Churchill’s Indian Summer, by Anthony Seldon (1981)
Its subtitle, The Conservative Government 1951-1955, truly defines the scope of this detailed study, first published in the U.S. in 1984. Treating an area not then reached by Martin Gilbert’s biography, its special feature is Seldon’s comprehensive interviewing of over 200 primary sources connected with the Churchill administration. And, although the author is the grandson of Daily Worker columnist Wilfred Willet, he is remarkably sympathetic to the Tory Churchill. He refutes the commonplace portrait of Churchill as increasingly ga-ga; his villains, rather, are the Tory politicians who, he says, hovered in the background, anxious to dump the boss at first opportunity.
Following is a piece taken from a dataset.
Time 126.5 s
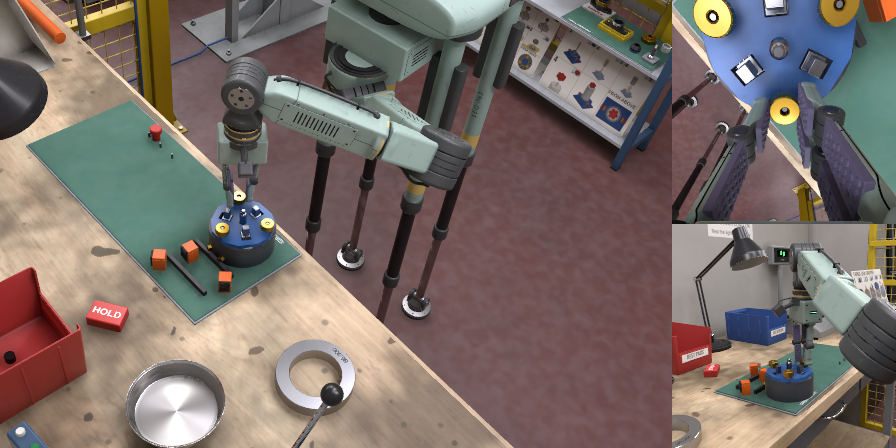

Seldon himself said that the most controversial element in his book is this very balanced view of Churchill’s postwar premiership:
The title Churchill’s Indian Summer is not intended to be sensational, but it is meant to be combative. I do not suggest he was as fit or as brilliant as he had been during the war. He clearly was not. The characteristic of an Indian Summer is that the temperature is cooler than at the height of the season: indeed, a feature one would expect of a man a month off his seventy-sixth birthday on his return to Number Ten. Yet despite his failing powers, he was, I believe, right to remain in office, at least until his major stroke in the summer of 1953, and a good case can be made for his retention of power until the autumn of 1954. Only in his last six months in office was he not fully up to the task.
As important to students of government as to Churchill, the book analyzes each major government department and the people who ran it. Seldon called it “an emollient administration,” to the left of both Labour and Tory parties in the age of Margaret Thatcher. It is a massive account, highly readable, a balanced and shrewd assessment of the players and their relations. Sir Winston’s former private secretary—always willing to demolish any misrepresentation of the boss he revered—called it “a gigantic exercise in oral history…a triumph.” Sir Robert Rhodes James, no mean critic yet one of the most balanced and understanding of biographers, gave it high marks:
So much has been made of Churchill’s infirmities in these years that too little attention has been given to his final, and extraordinary achievement, and it is the outstanding achievement of Mr. Seldon that, although no slavish adulator, he recognizes that little of this would have been possible without that spirit of humanity and warmth and faith which radiated from the Prime Minister….There are few histories of a single government so competent and reasoned as this.”